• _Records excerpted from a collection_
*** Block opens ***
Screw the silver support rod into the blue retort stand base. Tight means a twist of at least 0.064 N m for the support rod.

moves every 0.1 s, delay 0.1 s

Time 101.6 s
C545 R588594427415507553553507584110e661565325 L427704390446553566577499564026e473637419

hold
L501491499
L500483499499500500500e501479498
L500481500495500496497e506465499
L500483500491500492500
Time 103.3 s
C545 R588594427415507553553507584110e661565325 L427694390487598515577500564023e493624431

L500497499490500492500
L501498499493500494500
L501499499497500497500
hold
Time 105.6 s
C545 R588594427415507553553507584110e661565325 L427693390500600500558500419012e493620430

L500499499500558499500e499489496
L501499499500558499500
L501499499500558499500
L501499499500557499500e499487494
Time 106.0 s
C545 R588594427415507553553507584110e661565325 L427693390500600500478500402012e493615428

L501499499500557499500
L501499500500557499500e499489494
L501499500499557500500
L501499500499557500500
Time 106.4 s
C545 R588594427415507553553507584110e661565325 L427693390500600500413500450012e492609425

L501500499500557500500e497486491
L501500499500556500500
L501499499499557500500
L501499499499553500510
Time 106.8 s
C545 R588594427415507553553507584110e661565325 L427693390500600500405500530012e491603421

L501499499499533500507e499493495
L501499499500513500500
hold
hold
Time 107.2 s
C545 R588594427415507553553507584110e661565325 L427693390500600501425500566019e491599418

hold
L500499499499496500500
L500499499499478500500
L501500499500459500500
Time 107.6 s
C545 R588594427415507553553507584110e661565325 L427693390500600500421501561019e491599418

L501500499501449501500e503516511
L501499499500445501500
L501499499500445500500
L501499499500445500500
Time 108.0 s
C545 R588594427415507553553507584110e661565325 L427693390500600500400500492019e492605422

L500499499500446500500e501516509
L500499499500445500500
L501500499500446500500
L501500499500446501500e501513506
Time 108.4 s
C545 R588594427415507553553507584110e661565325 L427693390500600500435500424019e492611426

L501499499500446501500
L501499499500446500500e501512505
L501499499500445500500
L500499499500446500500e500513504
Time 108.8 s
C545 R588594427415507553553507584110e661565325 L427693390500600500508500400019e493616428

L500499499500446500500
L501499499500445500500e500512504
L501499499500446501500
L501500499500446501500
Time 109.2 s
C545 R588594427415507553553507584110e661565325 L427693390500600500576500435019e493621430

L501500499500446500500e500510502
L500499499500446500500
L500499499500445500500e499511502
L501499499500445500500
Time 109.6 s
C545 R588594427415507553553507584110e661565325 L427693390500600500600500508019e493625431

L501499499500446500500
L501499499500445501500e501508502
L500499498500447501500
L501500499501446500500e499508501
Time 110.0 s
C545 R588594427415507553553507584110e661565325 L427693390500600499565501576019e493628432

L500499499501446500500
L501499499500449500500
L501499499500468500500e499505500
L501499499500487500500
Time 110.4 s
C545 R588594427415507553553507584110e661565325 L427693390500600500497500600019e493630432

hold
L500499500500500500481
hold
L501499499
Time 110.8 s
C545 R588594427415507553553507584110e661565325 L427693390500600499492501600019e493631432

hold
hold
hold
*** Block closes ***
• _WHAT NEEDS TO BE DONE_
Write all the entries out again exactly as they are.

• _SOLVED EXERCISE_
Screw the silver support rod into the blue retort stand base. Tight means a twist of at least 0.064 N m for the support rod.

moves every 0.1 s, delay 0.1 s

Time 101.6 s
C545 R588594427415507553553507584110e661565325 L427704390446553566577499564026e473637419

hold
L501491499
L500483499499500500500e501479498
L500481500495500496497e506465499
L500483500491500492500
Time 103.3 s
C545 R588594427415507553553507584110e661565325 L427694390487598515577500564023e493624431

L500497499490500492500
L501498499493500494500
L501499499497500497500
hold
Time 105.6 s
C545 R588594427415507553553507584110e661565325 L427693390500600500558500419012e493620430

L500499499500558499500e499489496
L501499499500558499500
L501499499500558499500
L501499499500557499500e499487494
Time 106.0 s
C545 R588594427415507553553507584110e661565325 L427693390500600500478500402012e493615428

L501499499500557499500
L501499500500557499500e499489494
L501499500499557500500
L501499500499557500500
Time 106.4 s
C545 R588594427415507553553507584110e661565325 L427693390500600500413500450012e492609425

L501500499500557500500e497486491
L501500499500556500500
L501499499499557500500
L501499499499553500510
Time 106.8 s
C545 R588594427415507553553507584110e661565325 L427693390500600500405500530012e491603421

L501499499499533500507e499493495
L501499499500513500500
hold
hold
Time 107.2 s
C545 R588594427415507553553507584110e661565325 L427693390500600501425500566019e491599418

hold
L500499499499496500500
L500499499499478500500
L501500499500459500500
Time 107.6 s
C545 R588594427415507553553507584110e661565325 L427693390500600500421501561019e491599418

L501500499501449501500e503516511
L501499499500445501500
L501499499500445500500
L501499499500445500500
Time 108.0 s
C545 R588594427415507553553507584110e661565325 L427693390500600500400500492019e492605422

L500499499500446500500e501516509
L500499499500445500500
L501500499500446500500
L501500499500446501500e501513506
Time 108.4 s
C545 R588594427415507553553507584110e661565325 L427693390500600500435500424019e492611426

L501499499500446501500
L501499499500446500500e501512505
L501499499500445500500
L500499499500446500500e500513504
Time 108.8 s
C545 R588594427415507553553507584110e661565325 L427693390500600500508500400019e493616428

L500499499500446500500
L501499499500445500500e500512504
L501499499500446501500
L501500499500446501500
Time 109.2 s
C545 R588594427415507553553507584110e661565325 L427693390500600500576500435019e493621430

L501500499500446500500e500510502
L500499499500446500500
L500499499500445500500e499511502
L501499499500445500500
Time 109.6 s
C545 R588594427415507553553507584110e661565325 L427693390500600500600500508019e493625431

L501499499500446500500
L501499499500445501500e501508502
L500499498500447501500
L501500499501446500500e499508501
Time 110.0 s
C545 R588594427415507553553507584110e661565325 L427693390500600499565501576019e493628432

L500499499501446500500
L501499499500449500500
L501499499500468500500e499505500
L501499499500487500500
Time 110.4 s
C545 R588594427415507553553507584110e661565325 L427693390500600500497500600019e493630432

hold
L500499500500500500481
hold
L501499499
Time 110.8 s
C545 R588594427415507553553507584110e661565325 L427693390500600499492501600019e493631432

hold
hold
hold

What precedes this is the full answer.